"helped" is very misleading. Companies can't refuse to provide information they have when served a search warrant / court order. These companies DID NOT choose to provide the info on their own.
Yep, which I think is why it's more important to see what data is being collected and stored, rather than giving up data based on how trustworthy an entity seems
If the tool doesn't collect or log the data to begin with, then there's nothing that can be stolen/taken/demanded
The solution in this case might be for Proton (and the other companies) to list out risks and data collection information along the way.
We need X in order to do Y. Read more on how Y works. Now here are some risks, and how to avoid them:
“helped” is very misleading. Companies can’t refuse to provide information they have when served a search warrant / court order. These companies DID NOT choose to provide the info on their own.
You are suggesting all these companies are completely helpless against legal requests. That is not correct. A company should first make clear that the legal request is actually completely legitimate and correct. After that they can look at whether they should provide the information or not.
As someone who has worked fraud and online investigations, and both written and served search warrants; it is not an option. A probable cause affidavit is presented to a judge and if the judge agrees there is sufficient probable cause, a search warrant is issued. This is an order by the judge and not optional. The judge can hold the company in contempt if they refuse to obey his/her order.
There is a great talk from the Lavabit CEO who discusses what happened to him and his company when they found out Snowden had an email at his company. I won't link it since it's YouTube but it's an hour long but he talks about his experience with the FBI and the courts. You can search for M3AAWG 2014 Keynote, I highly recommend it.
Oh it is for you, but you have to be careful. Proton won't try to find out info you didn't give them, but they can't pretend that they don't have info that they actually have. They run an onion service, and account recovery is made possible without a recovery contact.
I do not blame Proton for complying with a request - it is a completely expected action from a company. However, I would blame them for advertising that makes them seem safer than they are for people who don't know better.

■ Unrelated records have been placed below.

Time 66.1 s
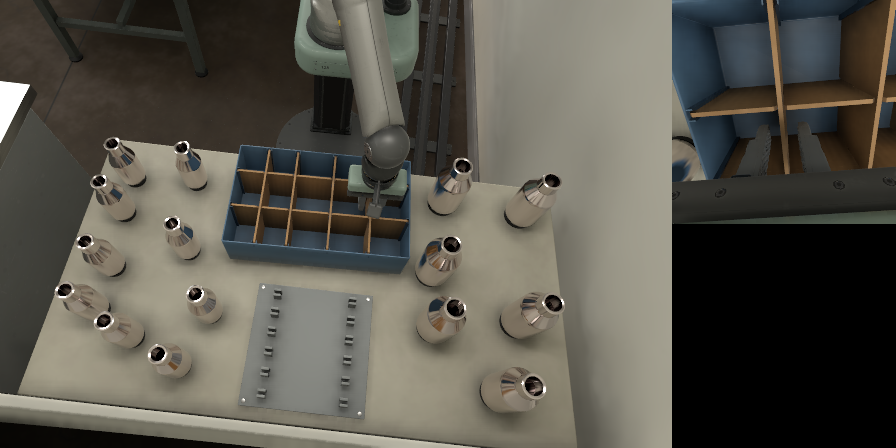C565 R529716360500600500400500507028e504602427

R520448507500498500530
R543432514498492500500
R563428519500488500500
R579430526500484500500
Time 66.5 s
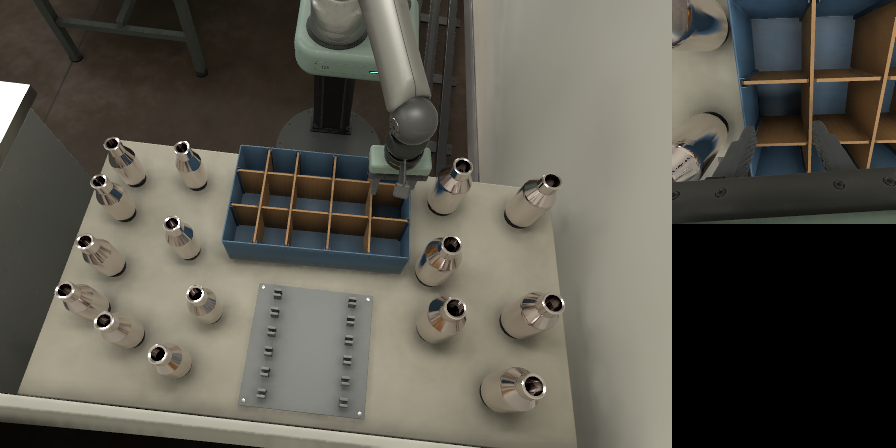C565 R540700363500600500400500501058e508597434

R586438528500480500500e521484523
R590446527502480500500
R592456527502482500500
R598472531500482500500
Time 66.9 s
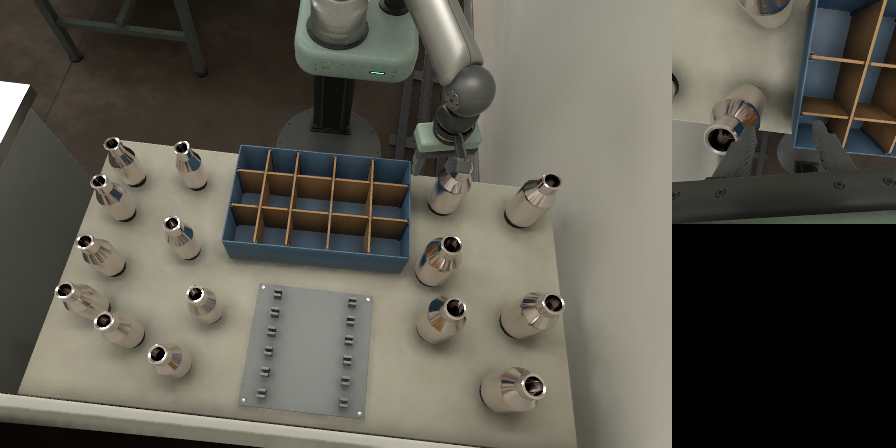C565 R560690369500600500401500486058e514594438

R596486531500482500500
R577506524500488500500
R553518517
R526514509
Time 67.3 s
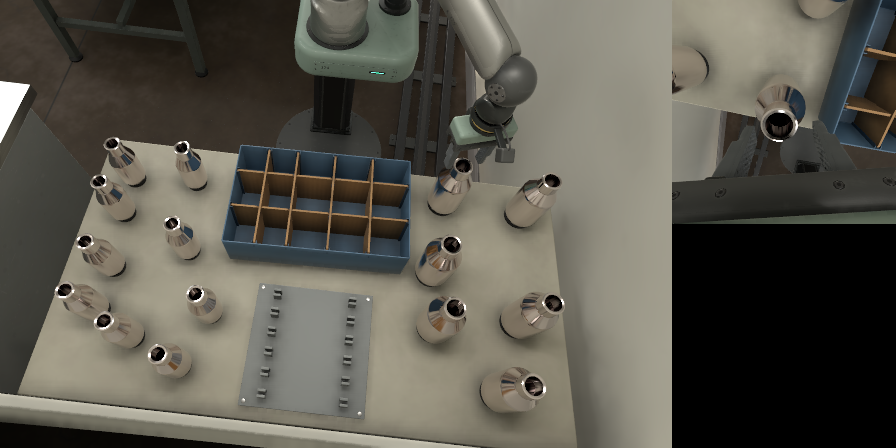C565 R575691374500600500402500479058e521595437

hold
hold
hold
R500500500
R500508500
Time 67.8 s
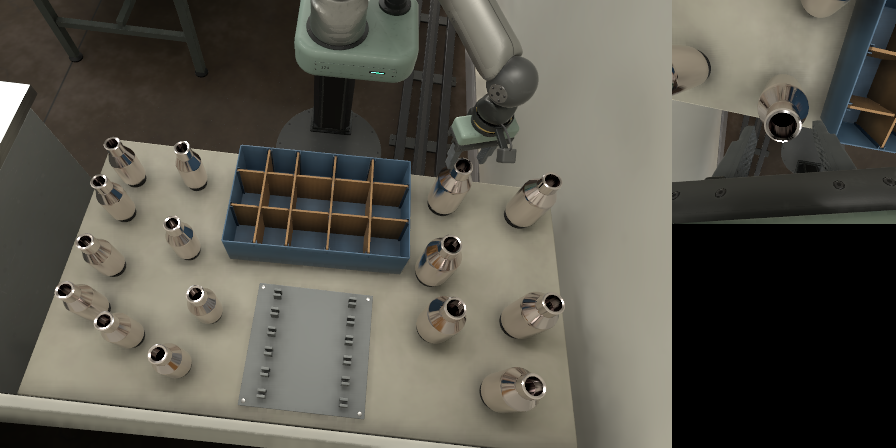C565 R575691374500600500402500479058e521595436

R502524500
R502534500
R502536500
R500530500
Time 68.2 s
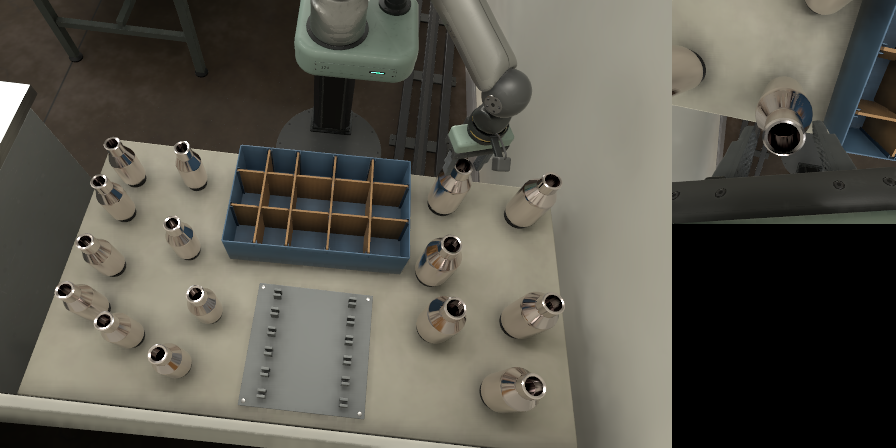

“Proton does not require a recovery address, but in this case the terror suspect added one on their own. We cannot encrypt this data as we need to be able to send an email to that address if the terror suspect wishes to initiate the recovery process,..."
I love that proton kept referring to the user as the "terror suspect" repeatedly so we would know they're really the good guy here.
Exactly. What makes this a bit complicated and maybe interesting from a historical point of view is that this is about Spain. A country which has been very slow with removing some of the "relics" from the fascist Franco era (Franco died in 1975) and at the same time having regions that long for independence like Basque country and Catalunya (and the post topic is related to that, Catalunya aiming for independence). Since the Twin Towers attacks in 2001 the words "terror suspect" and "terrorists" have been used much more often (also by ordinary "normies" people that I knew) and maybe not always rightly so.
If you sign up for a service using real information that can be traced to you (as in this case: home address, personal email) and then do illegal* things with the account, don’t.
The * here is that what the alleged protester allegedly did or said is irrelevant. And the article is pretty clickbaity, unless the author was unaware of how online accounts work.
OpSec fail, never ever use any personal info when you are dealing with something you don't want to be indentified for, it include obviously recovery emails, usernames and passwords.
Proton and Wire didn't share any decrypted ciphertexts, Wire shared a ProtonMail address and Proton an iCloud Address that they had set as a recovery method.
Personal info like where they live came from Apple.